- Leaders: Mong Hsala Li Nimen
- Dates active: August 1995 – 24 November 2000
- Headquarters: Mongko, Mu Se District, Shan State
- Active regions: Shan State, China–Myanmar border
- Wars: the Internal conflict in Myanmar

= Mongko Region Defence Army =

1995–2000 participant in the Myanmar Civil War

The Mongko Region Defence Army (မုန်းကိုး ကာကွယ်ရေးတပ်; abbreviated MRDA) was an insurgent group based in Mongko, Shan State, Myanmar. The then-ruling military junta in Myanmar, the State Peace and Development Council (SPDC), allegedly encouraged the MRDA to cooperate with narcos on the China–Myanmar border.

== History ==
In August 1995, Mong Hsala announced his split with Yang Maoliang and the Myanmar National Democratic Alliance Army (MNDAA), and renamed a brigade under his command to the Mongko Region Defence Army (MRDA). Immediately afterwards, the group signed a ceasefire with the government of Myanmar.
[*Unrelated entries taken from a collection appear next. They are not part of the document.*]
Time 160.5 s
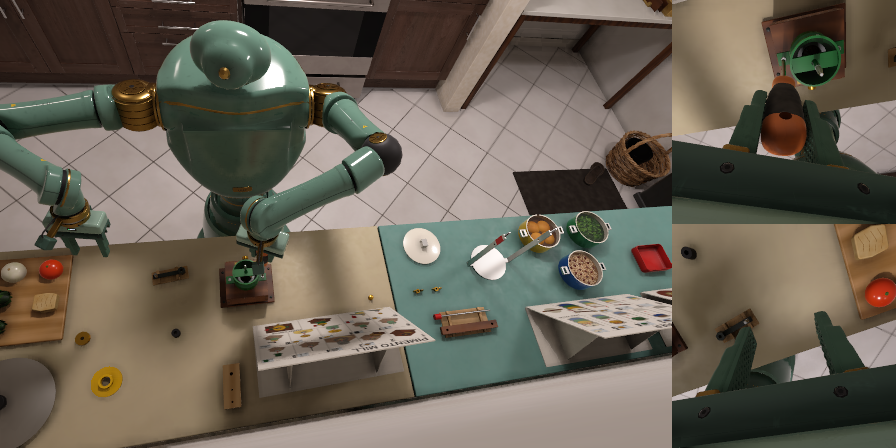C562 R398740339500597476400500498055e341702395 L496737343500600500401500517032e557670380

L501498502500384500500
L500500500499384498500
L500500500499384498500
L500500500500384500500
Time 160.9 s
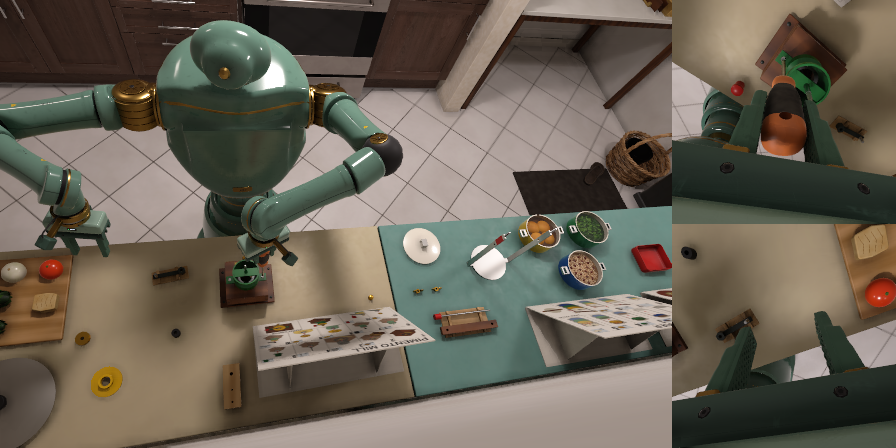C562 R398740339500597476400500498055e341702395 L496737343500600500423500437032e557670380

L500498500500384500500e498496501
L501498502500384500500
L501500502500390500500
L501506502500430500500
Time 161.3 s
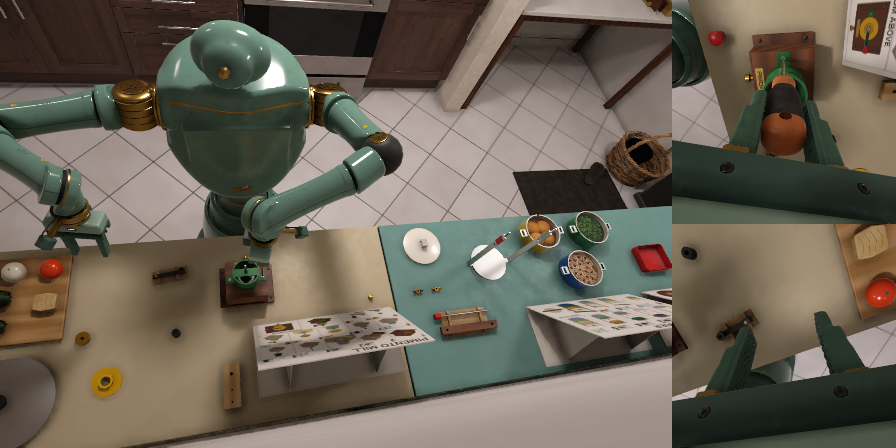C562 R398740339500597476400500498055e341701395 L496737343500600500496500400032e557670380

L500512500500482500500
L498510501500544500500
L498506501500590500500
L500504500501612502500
In September 2000, deputy commander Li Nimen mutinied and ousted Mong Hsala from the group, with support from Kokang leader Peng Jiasheng, who had ousted Yang Maoliang from the MNDAA several years prior. On November 24, the Tatmadaw had covertly placed shooters in advance at the peace negotiation site at Hay Moe Lone village and shot and killed Li Nimen and his men when they arrived. The remaining members of the MRDA were forcibly disbanded.